A trecento anni dalla nascita. Il Parlamento lituano ha dichiarato il 2020 “Anno della storia degli ebrei di Lituania e del Gaòn di Vilna ”
Riccardo Di Segni
Tra gli anniversari a cifra tonda di quest’anno c’è anche quello dei trecento anni dalla nascita di rabbi Eliàhu, noto come il Gaòn di Vilna. Noto, beninteso, nel mondo ebraico, che ne celebra la cultura e la dottrina divenute mitiche e proverbiali, molto meno al suo esterno; ma la traccia lasciata da questo personaggio è tale che non se ne dovrebbe ignorare la storia. Già il suo nome merita attenzione: Gaòn significa eccellenza, genio, ed è un termine onorifico abusato e inflazionato (non solo tra gli ebrei, si pensi all’uso del titolo di “ecc.za” in Italia…), ma nel suo caso gli si addice pienamente. Vilna è Vilnius, la capitale della Lituania, paese in cui la multietnicità si esprime con i diversi nomi della stessa città; e gli ebrei preferiscono dire Vilne o Vilna a e non Vilnius, Kovne o Kovno e non Kaunas, come in Yiddish e non nella lingua locale. Vilna è stata una grande capitale intellettuale del mondo ebraico fino a quando la sua comunità è stata spazzata dalla Shoah con la collaborazione dei suoi concittadini; toccò poi ai sovietici la cancellazione finale della cultura ebraica. Oggi Vilna-Vilnius conta pochi ebrei, ma con un desiderio di recupero della memoria, dei pochi edifici storici rimasti, di grandi cimiteri contesi; e almeno ora le autorità lituane si rendono conto dell’importanza di questa memoria tanto da dichiarare il 2020 “Anno della storia degli ebrei di Lituania e del Gaon di Vilna”.
Rabbi Eliàhu nacque nel 1720 e passò l’intera sua esistenza, dall’infanzia in cui si rivelò bambino prodigio alla sua morte nel 1797, sui libri di studio. Non accettò mai incarichi di guida comunitaria, ed ebbe una ristretta schiera di discepoli. In compenso compose una notevole quantità di opere, in parte scritte direttamente, in parte raccolte dagli allievi, in cui commentò i principali testi della tradizione. Caratterizza queste opere la sistematica attenzione filologica ai testi, che vuole emendare da tutte le incrostazioni sovrapposte da secoli. Un metodo di studio scientifico, che si accompagnava alla passione che il Gaon ebbe per studi scientifici “profani”, dall’astronomia all’ingegneria alla matematica, sui quali scrisse anche dei testi. Tutta la sua vita fu condotta in condizioni di estrema povertà, diventando un modello di ascetismo e di rigore morale.
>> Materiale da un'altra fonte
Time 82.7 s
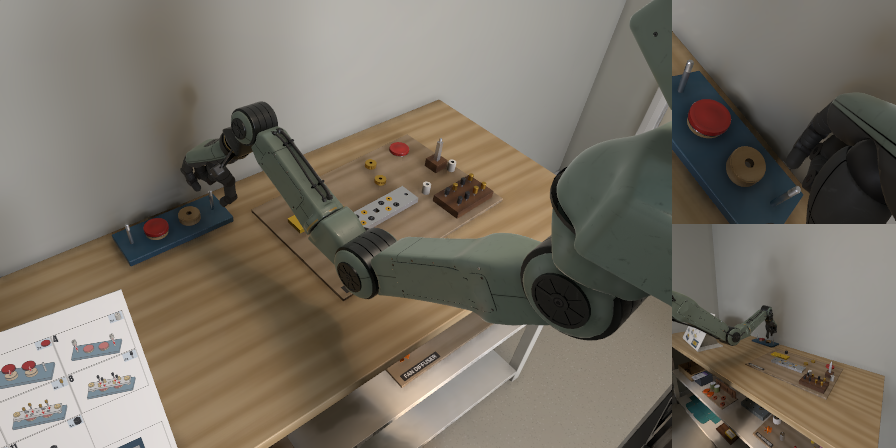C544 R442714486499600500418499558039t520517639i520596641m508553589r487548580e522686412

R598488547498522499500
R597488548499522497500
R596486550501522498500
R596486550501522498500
Ma il suo modello personale entrò in conflitto con la grande rivoluzione religiosa dei suoi tempi, il Chasidismo, movimento mistico che esaltava il fervore e il sentimento, sotto la guida di capi carismatici. Il Gaòn, benché fosse egli stesso un mistico, cultore di testi della Kabalà, si trovò alla guida degli oppositori del Chasidismo, gestendo con la sua autorità l’inizio di una frattura micidiale nel mondo ebraico che ancora persiste. Dai suoi insegnamenti derivò una scuola e un modo di studiare, fondata sul rigore di approccio e sulla propedeuticità. Paradossalmente questi metodi, applicati con il massimo rispetto delle fonti, furono considerati esemplari dall’altro movimento culturale che nacque a quei tempi, la Haskalà, l’illuminismo ebraico, teso ad un rapporto razionale e conciliatorio con il moderno esterno, che allora timidamente si apriva agli ebrei. Il Gaòn divenne così, suo malgrado, un emblema anche per molti che dalla tradizione si allontanavano.
Un’altra dimensione importante della sua storia è il desidero di ritorno alla terra d’Israele, che provò a realizzare con un viaggio fallito ma che indusse una schiera di suoi discepoli a una ondata migratoria ai primi dell’ottocento, quando ancora di sionismo politico non si parlava. Tra i discendenti di questi, l’attuale presidente dello Stato d’Israele, Rivlin. Insomma un influsso ad ampio raggio che ancora oggi si sente; ed è un notevole aspetto dell’ebraismo, che anche in ambienti distaccati dalla pratica religiosa pone come modello esemplare una personalità che si è distinta essenzialmente per la passione e l’eccellenza nello studio.